The main research question that we study is: how are proteins sorted to the appropriate location in a cell? We use a combination of biochemical and cell biological techniques to study this fundamental process. Our work has also taken on a human health-related aspect as described below.
MEMBRANE TRAFFIC. A eukaryotic cell is composed of many different compartments (eg. nucleus, mitochondria, Golgi apparatus, vacuole, endoplasmic reticulum). Each of these organelles is surrounded by a membrane, thus separating the inside of the organelle from the cytoplasm. Furthermore, each compartment contains its own unique protein and lipid composition. Material can be transferred between specific organelles by small vesicles that bud from one compartment and fuse with another compartment. The central question in this aspect of our research is: how is the specificity in vesicle targeting ensured?
The TRAPP complexes. While there are numerous factors that help to ensure the proper targeting of transport vesicles, our work has focused on a large protein complex called TRAPP. In humans, there are in fact two related complexes called TRAPP II and III. They are composed of the same core of proteins but each has distinct polypeptides that influence the location and function of the complexes. These complexes function in the endomembrane system and TRAPP III has been implicated in autophagy. Our group has identified novel subunits of these complexes (TRAPPC2L, TRAPPC11, TRAPPC12) and in collaboration with clinicians and geneticists have reported individuals with mutations in some of the genes encoding these TRAPP proteins. Our work has contributed to the first reports of individuals with variants in TRAPPC12, TRAPPC11, TRAPPC4, TRAPPC1 and TRAPPC2L.
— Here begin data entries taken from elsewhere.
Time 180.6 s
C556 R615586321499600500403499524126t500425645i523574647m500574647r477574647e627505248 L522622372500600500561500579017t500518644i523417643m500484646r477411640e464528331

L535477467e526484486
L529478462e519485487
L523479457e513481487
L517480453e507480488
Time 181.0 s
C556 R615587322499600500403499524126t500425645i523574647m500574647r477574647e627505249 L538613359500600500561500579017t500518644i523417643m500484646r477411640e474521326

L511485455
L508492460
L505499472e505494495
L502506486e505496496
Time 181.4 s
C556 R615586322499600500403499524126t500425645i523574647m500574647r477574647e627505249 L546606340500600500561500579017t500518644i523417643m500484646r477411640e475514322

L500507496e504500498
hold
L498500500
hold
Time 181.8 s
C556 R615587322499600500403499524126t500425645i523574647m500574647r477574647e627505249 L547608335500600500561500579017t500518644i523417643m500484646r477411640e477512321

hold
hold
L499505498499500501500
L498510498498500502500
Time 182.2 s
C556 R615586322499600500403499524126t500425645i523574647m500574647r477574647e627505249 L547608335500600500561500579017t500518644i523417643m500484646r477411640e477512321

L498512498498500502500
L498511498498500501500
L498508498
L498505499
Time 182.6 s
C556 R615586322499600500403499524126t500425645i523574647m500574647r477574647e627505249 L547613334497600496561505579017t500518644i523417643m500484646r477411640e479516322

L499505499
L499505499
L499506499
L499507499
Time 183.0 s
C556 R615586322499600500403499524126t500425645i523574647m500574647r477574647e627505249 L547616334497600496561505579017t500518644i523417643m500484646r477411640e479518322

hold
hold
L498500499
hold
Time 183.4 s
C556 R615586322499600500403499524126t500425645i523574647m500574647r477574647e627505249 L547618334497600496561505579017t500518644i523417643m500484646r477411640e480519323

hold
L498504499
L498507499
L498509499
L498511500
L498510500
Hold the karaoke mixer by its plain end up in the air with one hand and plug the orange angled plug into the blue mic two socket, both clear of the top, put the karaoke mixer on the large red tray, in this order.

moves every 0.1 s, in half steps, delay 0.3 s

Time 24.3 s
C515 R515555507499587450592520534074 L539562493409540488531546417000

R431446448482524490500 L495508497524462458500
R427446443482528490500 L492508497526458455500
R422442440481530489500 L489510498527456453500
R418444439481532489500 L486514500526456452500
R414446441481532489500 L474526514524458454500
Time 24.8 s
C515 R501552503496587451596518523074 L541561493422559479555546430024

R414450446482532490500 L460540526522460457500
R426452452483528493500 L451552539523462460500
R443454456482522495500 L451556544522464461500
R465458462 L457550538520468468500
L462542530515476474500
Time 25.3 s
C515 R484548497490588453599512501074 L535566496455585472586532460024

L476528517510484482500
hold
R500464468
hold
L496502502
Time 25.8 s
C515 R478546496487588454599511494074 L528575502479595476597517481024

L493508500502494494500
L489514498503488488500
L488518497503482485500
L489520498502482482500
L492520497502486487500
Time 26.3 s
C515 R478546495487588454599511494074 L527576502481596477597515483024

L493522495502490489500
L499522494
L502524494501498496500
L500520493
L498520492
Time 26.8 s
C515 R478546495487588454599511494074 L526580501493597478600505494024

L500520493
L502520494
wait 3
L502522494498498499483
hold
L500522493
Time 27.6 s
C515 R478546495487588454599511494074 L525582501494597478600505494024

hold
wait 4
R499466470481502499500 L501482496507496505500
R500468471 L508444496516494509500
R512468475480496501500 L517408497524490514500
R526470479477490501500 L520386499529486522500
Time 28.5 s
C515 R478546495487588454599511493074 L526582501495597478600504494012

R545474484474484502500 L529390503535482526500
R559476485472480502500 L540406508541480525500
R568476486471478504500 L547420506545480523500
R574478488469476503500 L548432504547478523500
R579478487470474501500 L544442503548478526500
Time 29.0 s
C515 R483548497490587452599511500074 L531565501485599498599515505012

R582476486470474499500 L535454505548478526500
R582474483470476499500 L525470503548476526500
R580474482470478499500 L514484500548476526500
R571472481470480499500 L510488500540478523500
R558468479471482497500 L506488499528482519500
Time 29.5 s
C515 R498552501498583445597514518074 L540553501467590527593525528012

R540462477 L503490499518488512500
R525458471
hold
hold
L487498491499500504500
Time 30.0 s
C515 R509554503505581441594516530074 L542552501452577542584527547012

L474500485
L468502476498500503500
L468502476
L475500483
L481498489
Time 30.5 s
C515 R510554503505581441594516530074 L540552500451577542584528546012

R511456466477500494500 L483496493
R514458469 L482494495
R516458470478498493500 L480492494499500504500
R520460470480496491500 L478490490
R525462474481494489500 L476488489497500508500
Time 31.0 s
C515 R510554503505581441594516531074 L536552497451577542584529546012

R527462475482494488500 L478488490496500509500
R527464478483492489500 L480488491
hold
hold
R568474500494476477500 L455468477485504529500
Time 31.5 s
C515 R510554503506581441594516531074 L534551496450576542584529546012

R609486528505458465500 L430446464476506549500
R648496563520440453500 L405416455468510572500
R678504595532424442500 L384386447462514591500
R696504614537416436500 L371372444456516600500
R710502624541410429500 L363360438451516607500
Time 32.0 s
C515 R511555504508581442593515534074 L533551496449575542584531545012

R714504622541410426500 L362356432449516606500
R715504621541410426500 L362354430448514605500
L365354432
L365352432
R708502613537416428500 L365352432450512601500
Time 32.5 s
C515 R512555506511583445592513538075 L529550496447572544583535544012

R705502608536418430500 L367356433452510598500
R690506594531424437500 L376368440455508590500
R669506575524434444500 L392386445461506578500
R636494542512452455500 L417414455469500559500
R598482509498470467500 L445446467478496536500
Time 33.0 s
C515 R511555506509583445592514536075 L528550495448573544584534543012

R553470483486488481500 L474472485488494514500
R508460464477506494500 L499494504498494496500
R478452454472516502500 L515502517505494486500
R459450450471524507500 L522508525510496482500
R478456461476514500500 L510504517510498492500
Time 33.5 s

We perform studies on standard cell lines (e.g. HeLa) as well as on cells derived from individuals with mutations in TRAPP genes to better understand the functions of the TRAPP complexes. We have also recently established a humanized yeast system to help in our overall efforts. Our work expands to proteins that influence the function of TRAPP or whose function is influenced by the complexes including Rab GTPases and their effectors, as well as autophagy proteins as examples. We employ techniques such as live-cell imaging, confocal microscopy, liquid chromatography, basic molecular biological techniques and recombinant protein expression/purification and western analysis to name a few.
TANGO2. The TANGO2 gene product was described in 2006 as a protein required for some unidentified aspect of Golgi organization. Nearly a decade later the first individuals with TANGO2 variants were described. While the phenotype of such individuals is complex, there is partial overlap with the phenotype seen for individuals with TRAPPC2L variants. Very little is known about the basic biology of TANGO2 and a portion of the work in the laboratory is devoted to understanding its localization and function(s). We are employing amongst other methodologies "big biology" approaches such as BioID, lipidomics and RNAseq to understand the pathways in which the protein functions. Recently, we were the first to show that vitamin B5 supplementation rescued phenotypes associated with TANGO2 dysfunction in both fruit flies and human cells, a treatment that is now recommended for all individuals suffering from TANGO2 deficiency disease. We now seek to understand the mechanism of this treatment.